A public portfolio (Tableau Public, GitHub, personal blog with case studies) can move offers by 10-20% by differentiating you from candidates with similar resumes. The portfolio does not need to be long — 3-5 strong projects is enough. The portfolio's value is the signal of 'this person can do the work, here is proof' — which is exactly what a hiring manager wants to see but cannot get from a resume. Build the portfolio before your next negotiation round.
Lever 4 (industry switching) is the most underrated. Most analysts stay in one industry for their entire career because moving feels risky. But the data is clear: industry switchers out-earn industry stayers over a 10-year career by 25-40%, because each switch resets your base upward. The switching cost is lower than people think — most data analysis skills transfer across industries. The industries that pay the most consistently (finance, tech, healthcare) all need analysts with strong SQL + Python + BI skills, regardless of the industry you came from.
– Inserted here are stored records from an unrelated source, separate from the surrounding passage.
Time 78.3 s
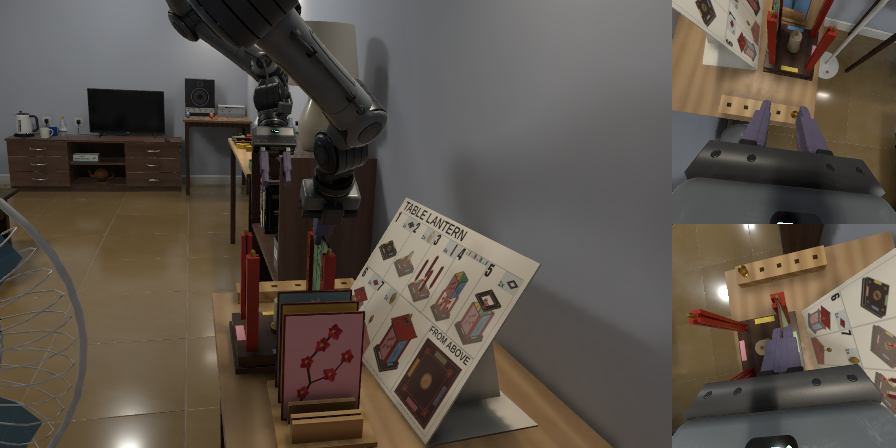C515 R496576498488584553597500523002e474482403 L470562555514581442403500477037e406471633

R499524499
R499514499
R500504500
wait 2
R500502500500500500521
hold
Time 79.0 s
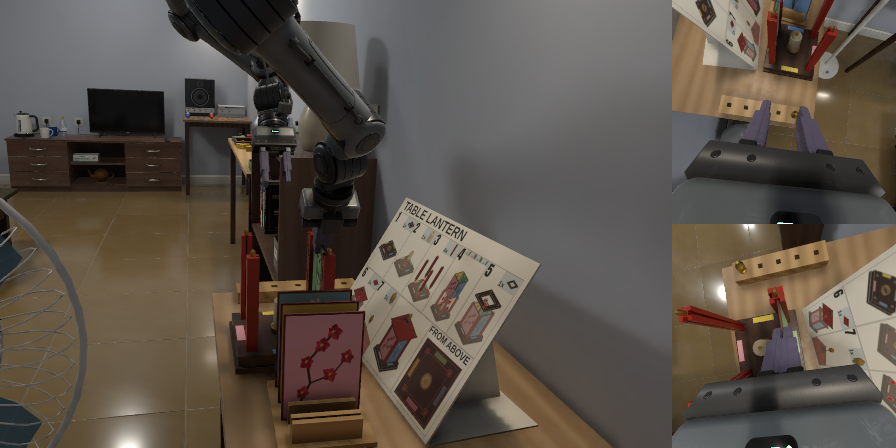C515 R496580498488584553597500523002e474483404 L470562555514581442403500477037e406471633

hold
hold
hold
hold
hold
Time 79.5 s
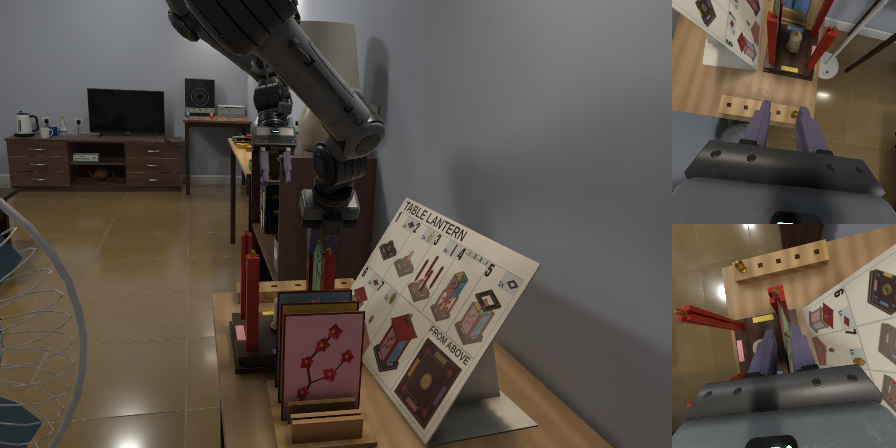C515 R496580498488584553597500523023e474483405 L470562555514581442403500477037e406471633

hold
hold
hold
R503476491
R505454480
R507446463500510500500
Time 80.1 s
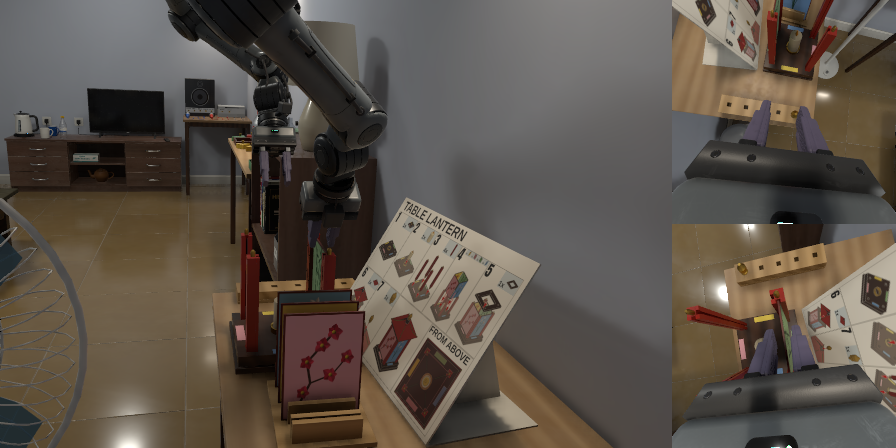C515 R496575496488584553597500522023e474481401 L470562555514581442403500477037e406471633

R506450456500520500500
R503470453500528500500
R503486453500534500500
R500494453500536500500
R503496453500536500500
One final note: salary numbers move fast. The figures in this guide are from Glassdoor, Indeed, Levels.fyi, Payscale, and Seek 2025-2026 reporting, but any salary guide becomes stale within 12-18 months because offers from 12 months ago reflect the market from 18-24 months ago. Before you go into a negotiation, re-check the same sources for the latest data — the difference between 2024 and 2026 reporting is meaningful in tech (where total comp has compressed 10-15% from 2022 peaks) and finance (where senior analyst comp has held flat). Up-to-date numbers give you a stronger negotiation position than this guide alone.